Redonner un nouveau souffle par une démocratie de proximité       
Il faudra bien reparler du redécoupage et de la taille des régions. Ce chantier devrait être l’occasion de rassembler tous les départements bretons.  La structure fiscale des budgets régionaux est telle que la région ne prélève que 3 % de l’impôt local. Si la région décidait d’une augmentation de 50 % des  bases fiscales, cela aurait une incidence réelle sur la feuille d’impôt de 1,5 %. Il est urgent de faire de la région une grande collectivité. Elle devrait au moins disposer de la capacité d’affecter a15 % des prélèvements effectués dans son territoire. De même, la clarté fiscale doit être faîte sur le « qui prélève quoi ». Bref, un impôt direct pour chaque niveau et non cet entrelacs qui permet de tout brouiller aux yeux du citoyen.

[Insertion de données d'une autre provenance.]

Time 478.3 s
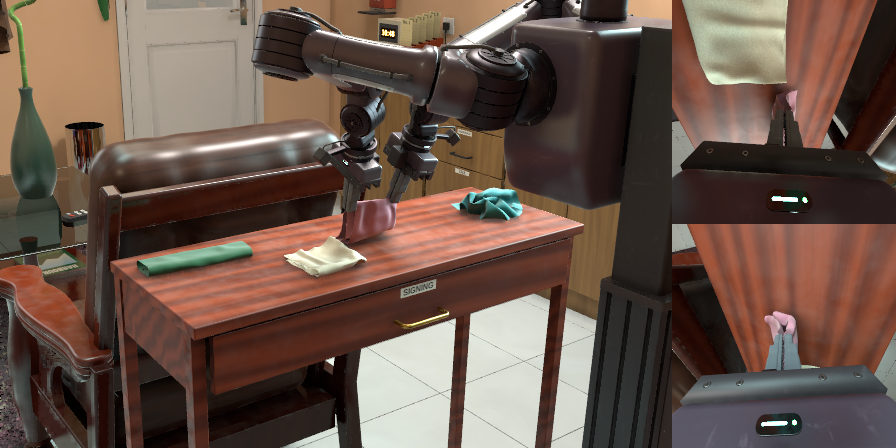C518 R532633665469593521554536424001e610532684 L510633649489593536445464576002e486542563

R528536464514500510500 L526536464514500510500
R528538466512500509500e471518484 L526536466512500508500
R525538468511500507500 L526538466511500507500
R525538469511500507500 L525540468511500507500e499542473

Subsidiarité et proximité : le principe de subsidiarité est une maxime politique et sociale selon laquelle la responsabilité d’une a ction publique doit être alloué à la plus petite entité capable de résoudre le problème elle-même. C’est une forme poussée de décentralisation visant à rapprocher au maximum le pouvoir et donc la prise de décision, du citoyen.
Péréquation et solidarité : la péréquation est le système de transfert d’impôts entre les entités fédérés, d’une Etat fédéral (cf les sytèmes allemands et canadiens). C’est un principe de solidarité entre les régions riches et pauvres, qui prend le contre-pied de la logique néo-libérale de créer des régions en concurrence les unes avec les autres.
Régionalisme et humanité : pour EELV la région est le niveau territorial  privilégie entre le local eét le continental mais la région, tout comme les niveaux surpra et infra, doit être basé sur une réalité vécue, humaine et non un découpage technocratique imposé aux habitants. Ce qui compte ce sont l’histoire, la culture, les réseaux socio-économiques, la complémentarité interne, la volonté de vivre ensemble. On peux ainsi envisager une région Pays Basque de la taille d’un demi-département et une région Val de Loire de la taille de 9 départements. Alors qu’on doit rejeter sans concession l’idée technocratique d’une région Ouest, on, doit souhaiter la réunification d’une Bretagne à cinq départements incluant la Loire Atlantique.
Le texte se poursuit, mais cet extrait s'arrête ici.